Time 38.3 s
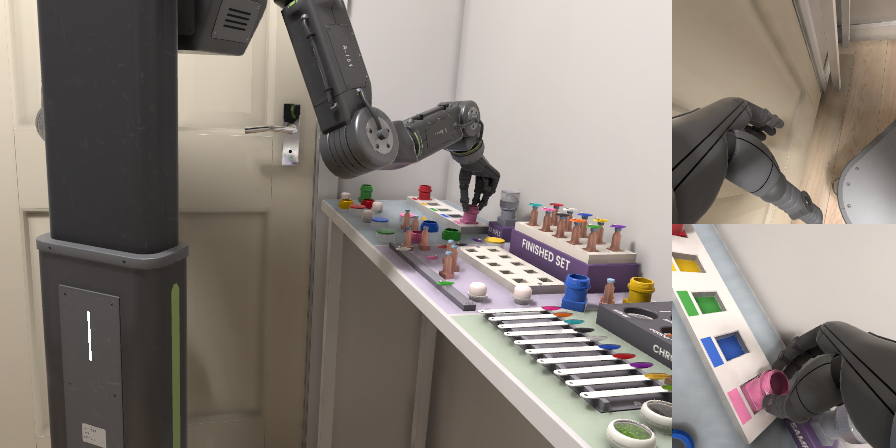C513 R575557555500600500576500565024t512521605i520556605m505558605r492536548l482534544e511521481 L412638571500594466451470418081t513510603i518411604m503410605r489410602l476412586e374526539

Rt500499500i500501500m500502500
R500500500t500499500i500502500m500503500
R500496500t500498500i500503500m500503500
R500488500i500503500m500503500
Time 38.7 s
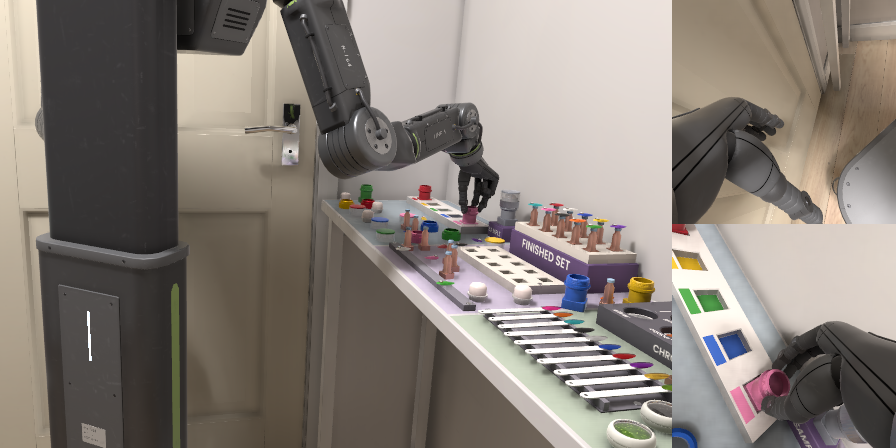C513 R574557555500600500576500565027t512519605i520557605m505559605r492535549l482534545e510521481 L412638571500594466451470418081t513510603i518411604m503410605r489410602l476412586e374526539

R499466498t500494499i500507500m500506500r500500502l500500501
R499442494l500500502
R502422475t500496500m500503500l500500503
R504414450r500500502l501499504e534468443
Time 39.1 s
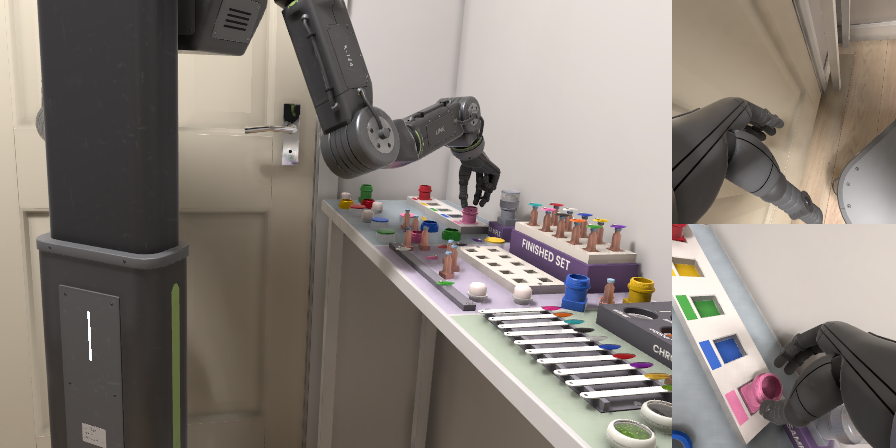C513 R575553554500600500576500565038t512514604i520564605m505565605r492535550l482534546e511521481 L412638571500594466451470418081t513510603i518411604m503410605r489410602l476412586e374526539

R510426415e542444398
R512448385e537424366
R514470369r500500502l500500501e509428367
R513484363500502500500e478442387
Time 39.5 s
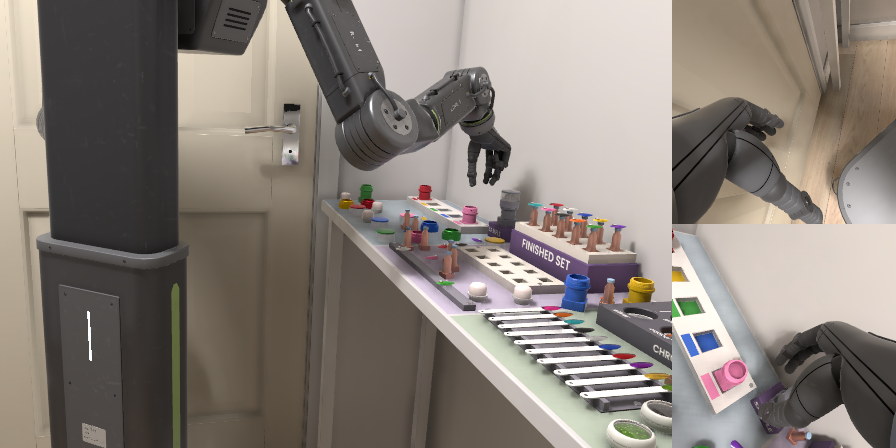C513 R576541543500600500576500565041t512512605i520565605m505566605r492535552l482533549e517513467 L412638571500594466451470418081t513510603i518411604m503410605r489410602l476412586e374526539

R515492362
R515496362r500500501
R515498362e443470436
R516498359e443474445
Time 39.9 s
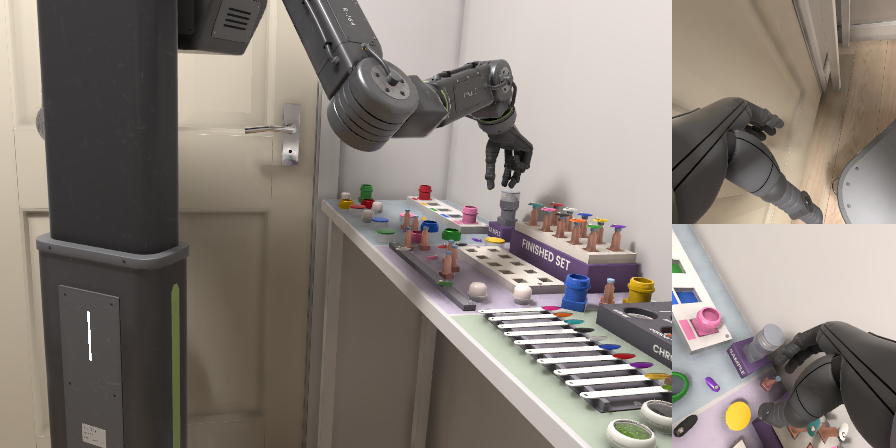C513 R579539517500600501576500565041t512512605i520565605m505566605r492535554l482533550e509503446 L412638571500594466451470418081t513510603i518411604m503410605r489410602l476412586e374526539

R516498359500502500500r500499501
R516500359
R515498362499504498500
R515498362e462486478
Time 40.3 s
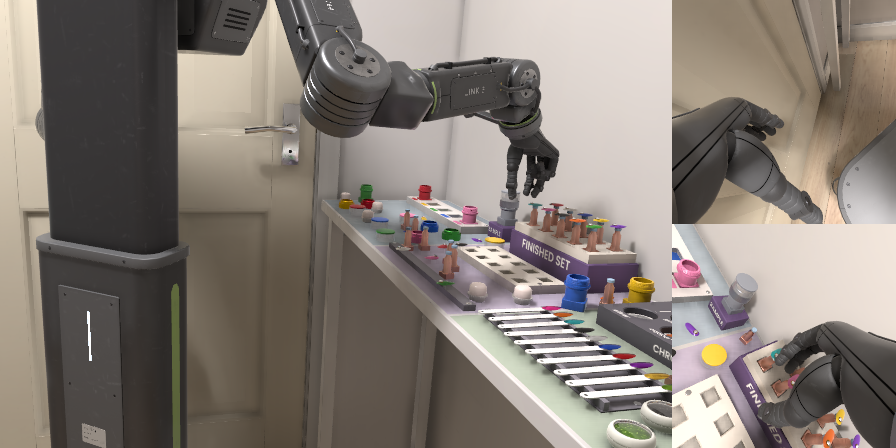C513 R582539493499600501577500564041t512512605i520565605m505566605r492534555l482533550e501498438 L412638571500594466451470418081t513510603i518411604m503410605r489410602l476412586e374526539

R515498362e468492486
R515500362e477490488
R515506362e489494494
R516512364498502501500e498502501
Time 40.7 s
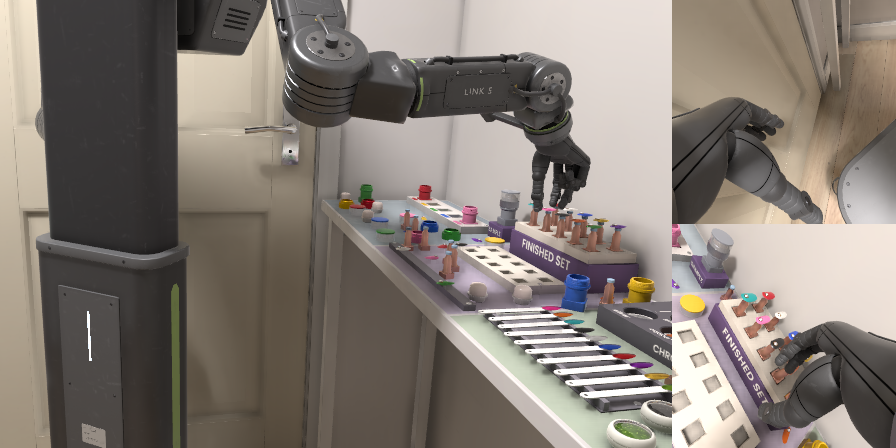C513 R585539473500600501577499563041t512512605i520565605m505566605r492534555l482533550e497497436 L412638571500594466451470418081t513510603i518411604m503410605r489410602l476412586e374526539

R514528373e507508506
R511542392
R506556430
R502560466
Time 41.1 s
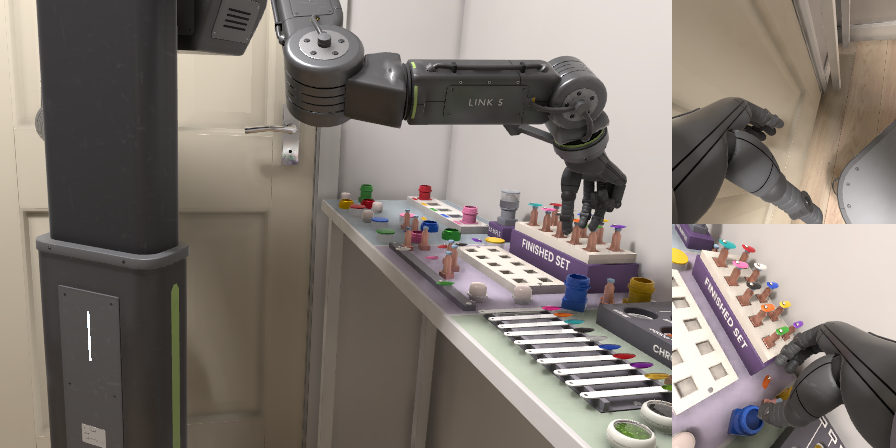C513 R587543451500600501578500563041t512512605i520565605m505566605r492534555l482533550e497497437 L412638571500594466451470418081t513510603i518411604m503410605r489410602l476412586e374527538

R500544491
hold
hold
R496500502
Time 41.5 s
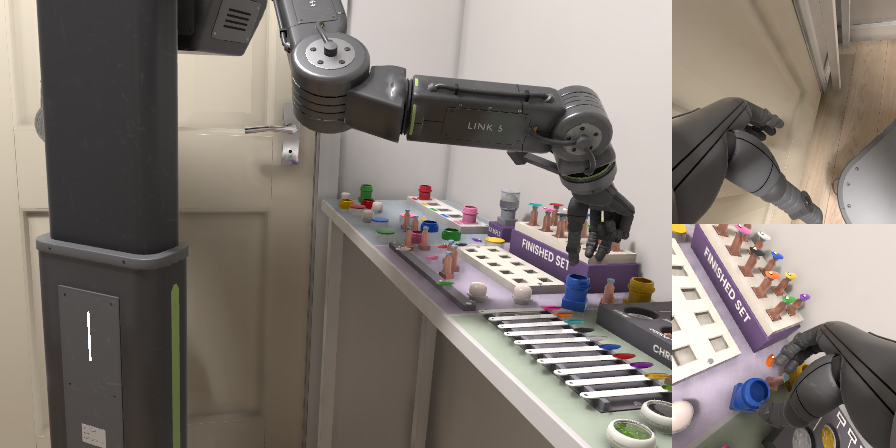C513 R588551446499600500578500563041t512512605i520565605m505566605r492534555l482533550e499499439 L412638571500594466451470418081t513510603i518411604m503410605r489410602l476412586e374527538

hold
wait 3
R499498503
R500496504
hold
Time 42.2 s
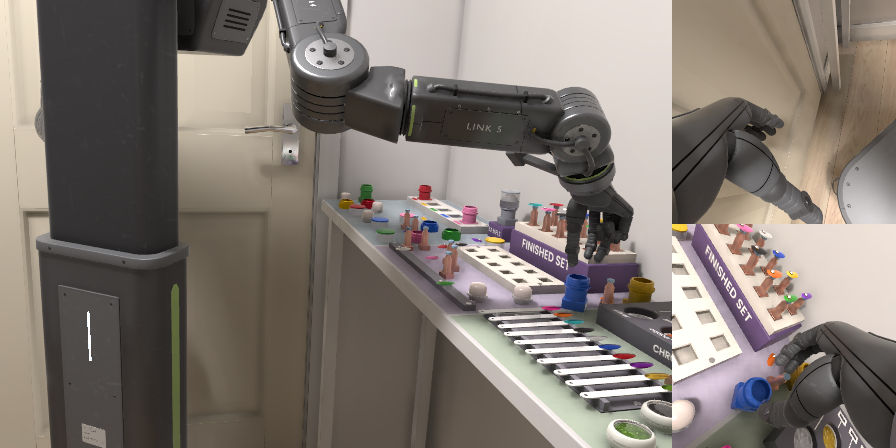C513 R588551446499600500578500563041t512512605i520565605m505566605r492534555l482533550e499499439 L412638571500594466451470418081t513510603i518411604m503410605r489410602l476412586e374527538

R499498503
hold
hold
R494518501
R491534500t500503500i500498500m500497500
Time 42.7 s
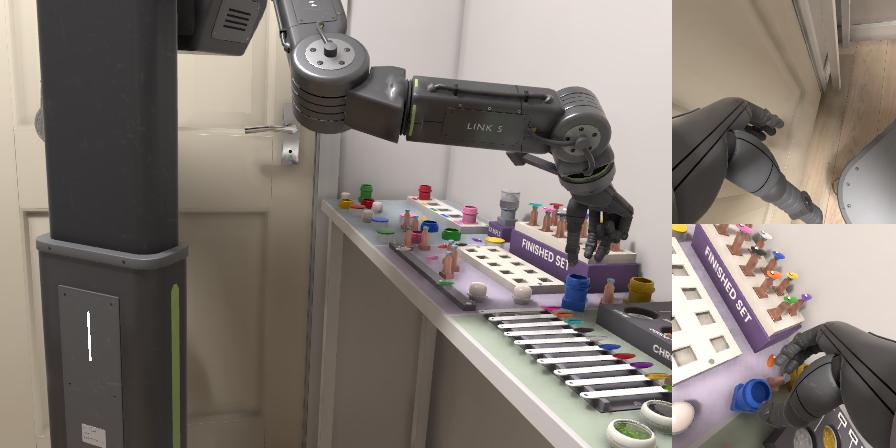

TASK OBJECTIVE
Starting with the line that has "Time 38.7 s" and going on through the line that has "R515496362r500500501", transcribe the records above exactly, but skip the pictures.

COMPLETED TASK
Time 38.7 s
C513 R574557555500600500576500565027t512519605i520557605m505559605r492535549l482534545e510521481 L412638571500594466451470418081t513510603i518411604m503410605r489410602l476412586e374526539

R499466498t500494499i500507500m500506500r500500502l500500501
R499442494l500500502
R502422475t500496500m500503500l500500503
R504414450r500500502l501499504e534468443
Time 39.1 s
C513 R575553554500600500576500565038t512514604i520564605m505565605r492535550l482534546e511521481 L412638571500594466451470418081t513510603i518411604m503410605r489410602l476412586e374526539

R510426415e542444398
R512448385e537424366
R514470369r500500502l500500501e509428367
R513484363500502500500e478442387
Time 39.5 s
C513 R576541543500600500576500565041t512512605i520565605m505566605r492535552l482533549e517513467 L412638571500594466451470418081t513510603i518411604m503410605r489410602l476412586e374526539

R515492362
R515496362r500500501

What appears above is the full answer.